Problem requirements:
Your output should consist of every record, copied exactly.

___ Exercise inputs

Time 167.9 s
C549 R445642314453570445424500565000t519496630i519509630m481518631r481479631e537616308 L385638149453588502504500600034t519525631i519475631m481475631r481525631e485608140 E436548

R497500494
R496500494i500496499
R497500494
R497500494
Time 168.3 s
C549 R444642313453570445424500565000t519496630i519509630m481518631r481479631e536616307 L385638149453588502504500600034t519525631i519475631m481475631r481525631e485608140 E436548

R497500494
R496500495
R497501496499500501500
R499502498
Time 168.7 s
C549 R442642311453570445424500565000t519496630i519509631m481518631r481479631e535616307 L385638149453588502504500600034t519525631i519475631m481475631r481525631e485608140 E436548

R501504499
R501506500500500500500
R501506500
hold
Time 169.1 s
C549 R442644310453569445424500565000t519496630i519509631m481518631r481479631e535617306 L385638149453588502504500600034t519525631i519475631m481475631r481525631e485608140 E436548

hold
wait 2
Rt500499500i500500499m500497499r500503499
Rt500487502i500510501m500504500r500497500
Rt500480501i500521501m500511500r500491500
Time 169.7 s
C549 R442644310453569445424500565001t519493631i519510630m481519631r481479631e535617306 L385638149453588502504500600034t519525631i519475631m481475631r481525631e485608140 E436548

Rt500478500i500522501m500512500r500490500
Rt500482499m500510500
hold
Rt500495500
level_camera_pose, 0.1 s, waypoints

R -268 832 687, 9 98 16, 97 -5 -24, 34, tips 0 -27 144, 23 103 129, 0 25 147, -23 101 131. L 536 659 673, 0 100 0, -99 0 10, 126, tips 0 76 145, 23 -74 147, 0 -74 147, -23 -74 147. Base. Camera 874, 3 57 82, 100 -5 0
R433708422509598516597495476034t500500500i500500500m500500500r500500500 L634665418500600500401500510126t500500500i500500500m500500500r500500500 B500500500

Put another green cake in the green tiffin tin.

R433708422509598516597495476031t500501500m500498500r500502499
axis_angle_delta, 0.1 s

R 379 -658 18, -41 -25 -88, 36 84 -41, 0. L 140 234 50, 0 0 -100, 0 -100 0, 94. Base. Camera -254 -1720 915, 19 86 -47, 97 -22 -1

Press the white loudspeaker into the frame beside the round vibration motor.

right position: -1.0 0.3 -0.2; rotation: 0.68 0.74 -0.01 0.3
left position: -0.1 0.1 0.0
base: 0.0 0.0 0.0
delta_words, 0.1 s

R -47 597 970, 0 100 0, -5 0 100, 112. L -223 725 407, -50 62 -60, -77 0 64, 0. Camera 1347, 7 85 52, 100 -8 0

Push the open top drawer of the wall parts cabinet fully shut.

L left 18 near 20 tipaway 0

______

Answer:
Time 167.9 s
C549 R445642314453570445424500565000t519496630i519509630m481518631r481479631e537616308 L385638149453588502504500600034t519525631i519475631m481475631r481525631e485608140 E436548

R497500494
R496500494i500496499
R497500494
R497500494
Time 168.3 s
C549 R444642313453570445424500565000t519496630i519509630m481518631r481479631e536616307 L385638149453588502504500600034t519525631i519475631m481475631r481525631e485608140 E436548

R497500494
R496500495
R497501496499500501500
R499502498
Time 168.7 s
C549 R442642311453570445424500565000t519496630i519509631m481518631r481479631e535616307 L385638149453588502504500600034t519525631i519475631m481475631r481525631e485608140 E436548

R501504499
R501506500500500500500
R501506500
hold
Time 169.1 s
C549 R442644310453569445424500565000t519496630i519509631m481518631r481479631e535617306 L385638149453588502504500600034t519525631i519475631m481475631r481525631e485608140 E436548

hold
wait 2
Rt500499500i500500499m500497499r500503499
Rt500487502i500510501m500504500r500497500
Rt500480501i500521501m500511500r500491500
Time 169.7 s
C549 R442644310453569445424500565001t519493631i519510630m481519631r481479631e535617306 L385638149453588502504500600034t519525631i519475631m481475631r481525631e485608140 E436548

Rt500478500i500522501m500512500r500490500
Rt500482499m500510500
hold
Rt500495500
level_camera_pose, 0.1 s, waypoints

R -268 832 687, 9 98 16, 97 -5 -24, 34, tips 0 -27 144, 23 103 129, 0 25 147, -23 101 131. L 536 659 673, 0 100 0, -99 0 10, 126, tips 0 76 145, 23 -74 147, 0 -74 147, -23 -74 147. Base. Camera 874, 3 57 82, 100 -5 0
R433708422509598516597495476034t500500500i500500500m500500500r500500500 L634665418500600500401500510126t500500500i500500500m500500500r500500500 B500500500

Put another green cake in the green tiffin tin.

R433708422509598516597495476031t500501500m500498500r500502499
axis_angle_delta, 0.1 s

R 379 -658 18, -41 -25 -88, 36 84 -41, 0. L 140 234 50, 0 0 -100, 0 -100 0, 94. Base. Camera -254 -1720 915, 19 86 -47, 97 -22 -1

Press the white loudspeaker into the frame beside the round vibration motor.

right position: -1.0 0.3 -0.2; rotation: 0.68 0.74 -0.01 0.3
left position: -0.1 0.1 0.0
base: 0.0 0.0 0.0
delta_words, 0.1 s

R -47 597 970, 0 100 0, -5 0 100, 112. L -223 725 407, -50 62 -60, -77 0 64, 0. Camera 1347, 7 85 52, 100 -8 0

Push the open top drawer of the wall parts cabinet fully shut.

L left 18 near 20 tipaway 0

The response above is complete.